An IPO drought pushes investors to a murky marketplace
Jan 17, 2024
auto_awesome
This podcast discusses the rise of venture secondary markets as IPOs and acquisitions slow down in Silicon Valley. It explores the challenges and differences of trading in these markets, the creation of Carter X to simplify share selling, a scandal involving startup Carter, and the lack of transparency in the trade and venture secondaries market.
The slowdown in initial public offerings and acquisitions has created a demand for the venture secondary market, where investors and early employees can trade stakes in privately-held companies.
The venture secondary market lacks transparency and regulation, making it potentially prone to manipulation and fraud.
Deep dives
Importance of company stock in attracting employees
Silicon Valley startups have been using company stock as a major incentive for attracting new employees. Stock options are often seen as more valuable than salary since they have the potential to turn into significant wealth if the company succeeds. However, the recent slowdown in the venture capital market, with higher interest rates and reduced IPOs, has caused a liquidity problem for employees who hold stocks in privately held companies. This has led to a growing demand for alternative solutions such as the venture secondary market, where professional investors and employees can trade stakes in companies before they go public.

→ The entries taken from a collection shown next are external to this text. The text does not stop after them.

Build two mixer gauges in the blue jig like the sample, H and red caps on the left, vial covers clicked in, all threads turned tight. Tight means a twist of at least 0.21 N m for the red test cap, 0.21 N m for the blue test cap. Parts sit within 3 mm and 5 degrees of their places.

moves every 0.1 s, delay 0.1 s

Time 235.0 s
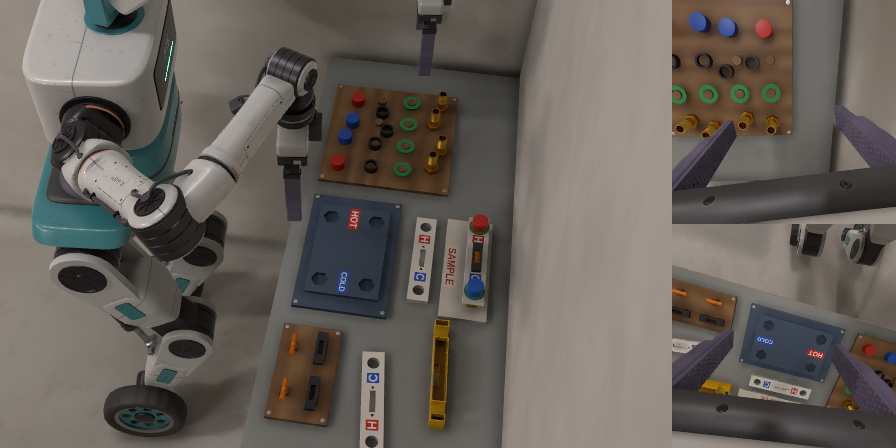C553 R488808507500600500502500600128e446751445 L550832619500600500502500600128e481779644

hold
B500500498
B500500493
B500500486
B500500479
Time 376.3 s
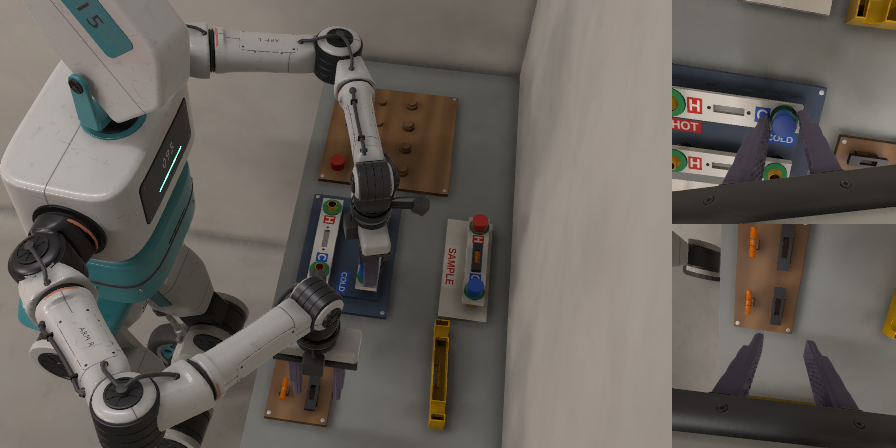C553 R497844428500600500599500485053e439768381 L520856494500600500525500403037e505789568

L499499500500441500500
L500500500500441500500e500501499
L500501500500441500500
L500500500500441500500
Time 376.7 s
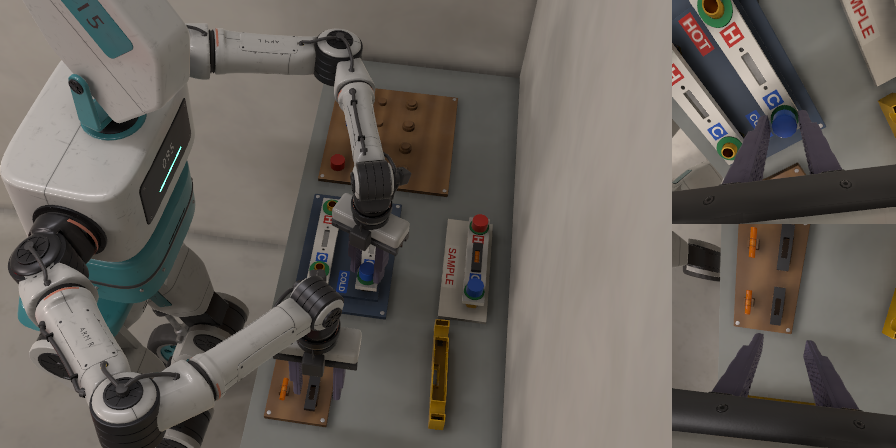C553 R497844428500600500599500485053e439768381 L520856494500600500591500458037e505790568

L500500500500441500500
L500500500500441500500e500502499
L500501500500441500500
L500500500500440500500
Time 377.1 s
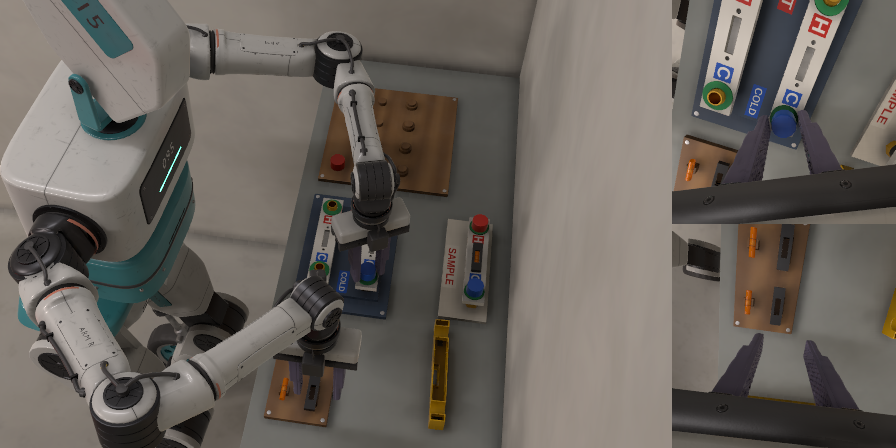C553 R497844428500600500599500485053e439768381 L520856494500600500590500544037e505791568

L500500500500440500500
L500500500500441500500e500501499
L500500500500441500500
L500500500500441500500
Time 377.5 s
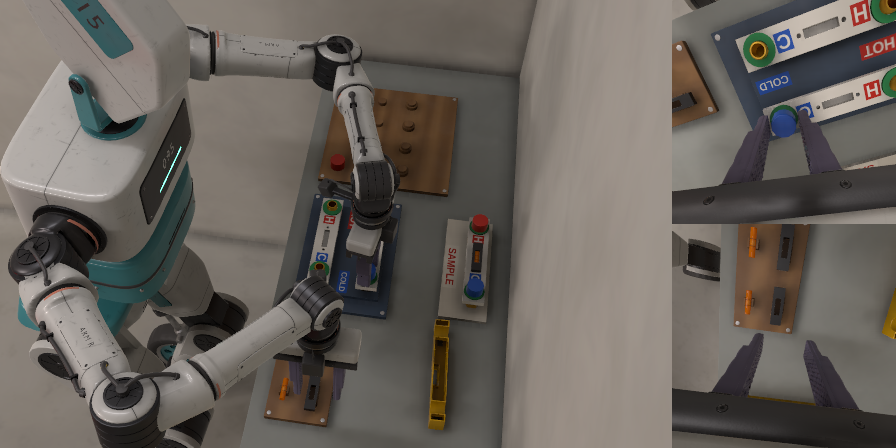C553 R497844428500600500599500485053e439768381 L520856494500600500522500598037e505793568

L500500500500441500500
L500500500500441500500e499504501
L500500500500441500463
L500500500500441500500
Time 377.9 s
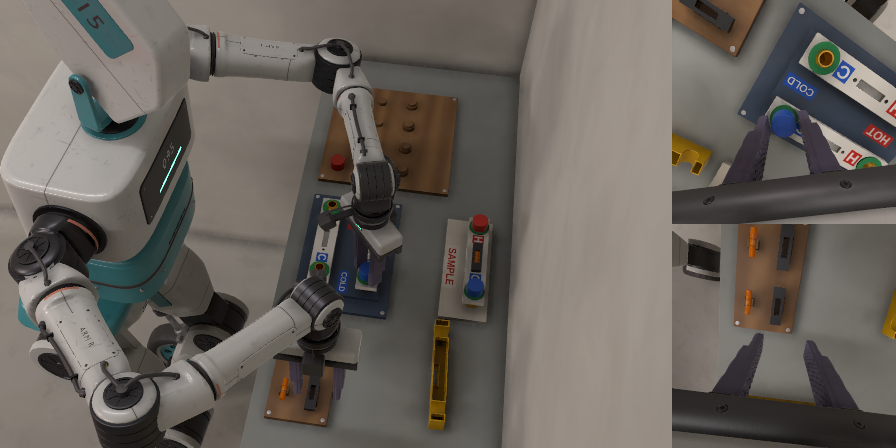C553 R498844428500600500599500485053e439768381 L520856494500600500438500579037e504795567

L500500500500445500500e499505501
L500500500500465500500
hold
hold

Risks and challenges in the venture secondary market
The venture secondary market operates differently from the public stock market, with lower liquidity and trading based on limited information. Valuation of private companies in this market depends on appraisals of growth potential rather than clear financial data. The market consists of two main groups: those directly holding stakes in startups, such as early employees and angel investors, and institutional investors like pension funds and university endowments. However, the market lacks transparency and regulation, making it potentially prone to manipulation and fraud.
Carter's attempt to formalize the venture secondary market
Carter, a company involved in cap table management for startups, attempted to create a more transparent and formalized secondary market called Carter X. The marketplace aimed to facilitate the trading of shares in private companies and had initially received significant investments, valuing the company at billions of dollars. However, the venture secondary market didn't develop as expected, and Carter X faced challenges due to declining valuations and conflicts between startups and employees seeking liquidity. Moreover, a recent scandal revealed a breach of trust when Carter employees allegedly used confidential data to facilitate trades. As a result, Carter X was ultimately shut down.
In Silicon Valley, the promise of a massive payday for a start-up’s early employees and investors has hinged on those companies eventually going public or being sold off. But with the slowdown in initial public offerings and acquisitions, a different marketplace is set to heat up this year. It is called the venture secondary market, and it’s where both investors and early employees can trade their stakes in privately-held companies. The FT’s venture capital correspondent George Hammond explains the potential pitfalls of this opaque marketplace and why investors will be rushing to it in 2024.